Pair Corralation between Visa and Ing Series

Taking into account the 90-day investment horizon Visa Class A is expected to generate 0.95 times more return on investment than Ing Series. However, Visa Class A is 1.06 times less risky than Ing Series. It trades about 0.09 of its potential returns per unit of risk. Ing Series Fund is currently generating about 0.06 per unit of risk. If you would invest  20,975  in Visa Class A on September 3, 2024 and sell it today you would earn a total of  10,690  from holding Visa Class A or generate 50.97% return on investment over 90 days.
Time Period3 Months [change]
DirectionMoves Together 
StrengthSignificant
Accuracy79.19%
ValuesDaily Returns

Visa Class A  vs.  Ing Series Fund

 Performance 
       Timeline  
Visa Class A 

Risk-Adjusted Performance

13 of 100

 
Weak
 
Strong
Good
Compared to the overall equity markets, risk-adjusted returns on investments in Visa Class A are ranked lower than 13 (%) of all global equities and portfolios over the last 90 days. In spite of fairly weak basic indicators, Visa showed solid returns over the last few months and may actually be approaching a breakup point.
Ing Series Fund 

Risk-Adjusted Performance

8 of 100

 
Weak
 
Strong
OK
Compared to the overall equity markets, risk-adjusted returns on investments in Ing Series Fund are ranked lower than 8 (%) of all funds and portfolios of funds over the last 90 days. In spite of fairly weak fundamental drivers, Ing Series may actually be approaching a critical reversion point that can send shares even higher in January 2025.

Visa and Ing Series Volatility Contrast

   Predicted Return Density   
       Returns  

Pair Trading with Visa and Ing Series

The main advantage of trading using opposite Visa and Ing Series positions is that it hedges away some unsystematic risk. Because of two separate transactions, even if Visa position performs unexpectedly, Ing Series can make up some of the losses. Pair trading also minimizes risk from directional movements in the market. For example, if an entire industry or sector drops because of unexpected headlines, the short position in Ing Series will offset losses from the drop in Ing Series' long position.
The idea behind Visa Class A and Ing Series Fund pairs trading is to make the combined position market-neutral, meaning the overall market's direction will not affect its win or loss (or potential downside or upside).
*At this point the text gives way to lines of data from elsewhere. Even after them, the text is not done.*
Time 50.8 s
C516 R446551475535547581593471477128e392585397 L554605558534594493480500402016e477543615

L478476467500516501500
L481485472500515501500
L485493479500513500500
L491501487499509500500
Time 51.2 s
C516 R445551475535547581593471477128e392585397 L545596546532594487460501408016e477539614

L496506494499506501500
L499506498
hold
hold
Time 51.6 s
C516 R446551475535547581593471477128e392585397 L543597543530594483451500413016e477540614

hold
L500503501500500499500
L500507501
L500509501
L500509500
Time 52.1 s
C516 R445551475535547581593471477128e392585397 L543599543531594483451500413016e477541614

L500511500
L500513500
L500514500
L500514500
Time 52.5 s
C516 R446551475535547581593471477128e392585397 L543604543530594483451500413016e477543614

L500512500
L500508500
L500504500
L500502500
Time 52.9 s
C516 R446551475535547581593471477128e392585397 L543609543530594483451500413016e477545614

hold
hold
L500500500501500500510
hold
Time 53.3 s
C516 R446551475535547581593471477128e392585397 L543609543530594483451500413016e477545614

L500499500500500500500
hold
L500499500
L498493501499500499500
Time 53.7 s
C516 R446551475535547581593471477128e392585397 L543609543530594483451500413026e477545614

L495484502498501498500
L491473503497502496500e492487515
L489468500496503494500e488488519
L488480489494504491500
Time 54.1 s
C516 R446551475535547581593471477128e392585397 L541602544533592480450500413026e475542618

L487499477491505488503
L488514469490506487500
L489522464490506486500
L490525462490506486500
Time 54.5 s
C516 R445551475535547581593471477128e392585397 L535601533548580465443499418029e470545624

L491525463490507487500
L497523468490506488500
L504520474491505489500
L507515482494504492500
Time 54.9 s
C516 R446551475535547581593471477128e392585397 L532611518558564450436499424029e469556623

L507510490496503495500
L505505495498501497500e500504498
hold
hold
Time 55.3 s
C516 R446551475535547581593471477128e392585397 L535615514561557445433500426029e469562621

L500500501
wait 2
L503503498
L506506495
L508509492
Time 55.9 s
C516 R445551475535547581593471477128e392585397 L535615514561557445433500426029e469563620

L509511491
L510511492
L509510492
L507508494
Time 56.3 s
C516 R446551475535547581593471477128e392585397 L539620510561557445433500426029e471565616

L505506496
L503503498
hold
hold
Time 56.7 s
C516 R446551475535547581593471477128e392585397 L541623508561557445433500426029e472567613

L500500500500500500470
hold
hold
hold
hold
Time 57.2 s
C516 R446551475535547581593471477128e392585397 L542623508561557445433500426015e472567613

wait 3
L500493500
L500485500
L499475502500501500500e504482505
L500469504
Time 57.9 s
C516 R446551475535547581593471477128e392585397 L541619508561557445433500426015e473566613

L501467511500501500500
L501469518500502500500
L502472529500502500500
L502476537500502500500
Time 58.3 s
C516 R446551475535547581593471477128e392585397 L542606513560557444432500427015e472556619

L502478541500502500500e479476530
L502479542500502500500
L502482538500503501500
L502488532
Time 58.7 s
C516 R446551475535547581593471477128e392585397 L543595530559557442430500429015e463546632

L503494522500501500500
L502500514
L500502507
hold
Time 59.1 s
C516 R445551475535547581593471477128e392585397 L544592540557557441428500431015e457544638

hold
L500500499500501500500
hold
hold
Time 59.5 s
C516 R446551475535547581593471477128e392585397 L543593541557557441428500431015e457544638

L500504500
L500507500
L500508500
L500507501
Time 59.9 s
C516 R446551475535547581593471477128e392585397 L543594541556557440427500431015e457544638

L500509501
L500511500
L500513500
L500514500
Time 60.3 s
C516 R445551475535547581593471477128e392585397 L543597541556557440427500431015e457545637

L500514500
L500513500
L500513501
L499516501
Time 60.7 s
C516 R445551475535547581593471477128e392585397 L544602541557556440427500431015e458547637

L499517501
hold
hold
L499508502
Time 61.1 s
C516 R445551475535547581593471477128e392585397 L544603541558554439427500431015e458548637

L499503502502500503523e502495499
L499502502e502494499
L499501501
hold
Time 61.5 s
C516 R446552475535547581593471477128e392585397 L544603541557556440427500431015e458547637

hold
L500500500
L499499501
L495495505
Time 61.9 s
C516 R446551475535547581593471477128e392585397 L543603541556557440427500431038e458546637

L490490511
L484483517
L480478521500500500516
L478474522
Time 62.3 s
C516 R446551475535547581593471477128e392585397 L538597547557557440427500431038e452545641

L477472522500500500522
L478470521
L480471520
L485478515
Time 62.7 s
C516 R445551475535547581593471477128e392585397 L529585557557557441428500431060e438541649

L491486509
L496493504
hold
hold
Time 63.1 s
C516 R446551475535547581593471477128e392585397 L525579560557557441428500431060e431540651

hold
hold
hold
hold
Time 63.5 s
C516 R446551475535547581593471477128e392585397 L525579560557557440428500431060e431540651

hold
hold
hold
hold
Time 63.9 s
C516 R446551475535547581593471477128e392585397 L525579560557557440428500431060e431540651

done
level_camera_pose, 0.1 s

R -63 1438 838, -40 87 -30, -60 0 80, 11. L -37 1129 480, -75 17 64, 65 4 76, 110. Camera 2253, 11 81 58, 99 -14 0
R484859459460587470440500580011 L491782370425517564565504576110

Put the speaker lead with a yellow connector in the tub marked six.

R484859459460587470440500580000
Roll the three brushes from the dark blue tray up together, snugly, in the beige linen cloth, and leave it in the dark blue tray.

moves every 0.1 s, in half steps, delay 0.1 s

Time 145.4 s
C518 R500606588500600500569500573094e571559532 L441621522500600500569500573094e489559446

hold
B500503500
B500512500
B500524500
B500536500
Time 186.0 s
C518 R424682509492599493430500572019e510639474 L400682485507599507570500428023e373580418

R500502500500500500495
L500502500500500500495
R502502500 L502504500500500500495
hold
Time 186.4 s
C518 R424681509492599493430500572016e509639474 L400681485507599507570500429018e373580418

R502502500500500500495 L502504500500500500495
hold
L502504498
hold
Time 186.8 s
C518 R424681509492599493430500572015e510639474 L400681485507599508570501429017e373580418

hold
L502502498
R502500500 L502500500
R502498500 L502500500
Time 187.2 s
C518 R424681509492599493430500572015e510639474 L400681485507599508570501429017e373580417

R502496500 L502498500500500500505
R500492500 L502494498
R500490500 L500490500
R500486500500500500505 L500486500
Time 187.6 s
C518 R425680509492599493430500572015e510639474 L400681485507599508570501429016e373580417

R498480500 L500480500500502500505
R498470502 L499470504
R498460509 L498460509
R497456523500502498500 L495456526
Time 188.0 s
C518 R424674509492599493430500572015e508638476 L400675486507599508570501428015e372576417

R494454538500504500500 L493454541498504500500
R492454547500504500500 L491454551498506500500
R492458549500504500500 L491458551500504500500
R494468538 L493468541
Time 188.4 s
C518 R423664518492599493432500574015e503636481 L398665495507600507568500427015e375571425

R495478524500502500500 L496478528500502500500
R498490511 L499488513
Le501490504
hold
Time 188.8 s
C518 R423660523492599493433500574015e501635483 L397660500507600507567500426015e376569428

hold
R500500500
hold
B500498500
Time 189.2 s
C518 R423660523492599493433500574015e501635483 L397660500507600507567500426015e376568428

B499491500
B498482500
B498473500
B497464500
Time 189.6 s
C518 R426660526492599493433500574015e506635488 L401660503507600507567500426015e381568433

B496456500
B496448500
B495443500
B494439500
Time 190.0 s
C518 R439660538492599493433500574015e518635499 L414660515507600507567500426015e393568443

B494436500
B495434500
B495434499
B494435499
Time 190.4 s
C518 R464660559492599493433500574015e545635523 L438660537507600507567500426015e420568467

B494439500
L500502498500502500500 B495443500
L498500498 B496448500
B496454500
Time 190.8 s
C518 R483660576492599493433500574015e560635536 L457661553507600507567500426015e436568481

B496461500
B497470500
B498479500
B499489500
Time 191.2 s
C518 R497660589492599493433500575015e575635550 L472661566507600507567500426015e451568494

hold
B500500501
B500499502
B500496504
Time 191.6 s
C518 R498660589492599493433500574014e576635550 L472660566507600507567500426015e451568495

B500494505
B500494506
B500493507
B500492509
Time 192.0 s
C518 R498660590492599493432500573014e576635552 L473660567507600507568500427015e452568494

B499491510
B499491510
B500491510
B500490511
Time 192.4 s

This can be achieved by designing a pairs trade with two highly correlated stocks or equities that operate in a similar space or sector, making it possible to obtain profits through simple and relatively low-risk investment.
Check out your portfolio center.
Note that this page's information should be used as a complementary analysis to find the right mix of equity instruments to add to your existing portfolios or create a brand new portfolio. You can also try the Price Transformation module to use Price Transformation models to analyze the depth of different equity instruments across global markets.